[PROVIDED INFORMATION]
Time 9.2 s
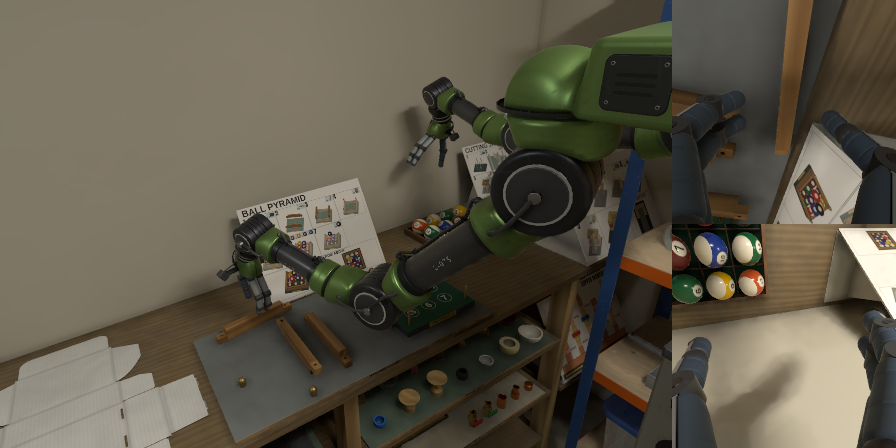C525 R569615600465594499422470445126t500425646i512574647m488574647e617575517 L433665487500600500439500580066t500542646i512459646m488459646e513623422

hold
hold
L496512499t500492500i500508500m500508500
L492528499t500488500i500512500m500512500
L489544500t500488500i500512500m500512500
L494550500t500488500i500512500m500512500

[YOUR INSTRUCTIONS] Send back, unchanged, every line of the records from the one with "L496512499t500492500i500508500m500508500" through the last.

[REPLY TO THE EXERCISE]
L496512499t500492500i500508500m500508500
L492528499t500488500i500512500m500512500
L489544500t500488500i500512500m500512500
L494550500t500488500i500512500m500512500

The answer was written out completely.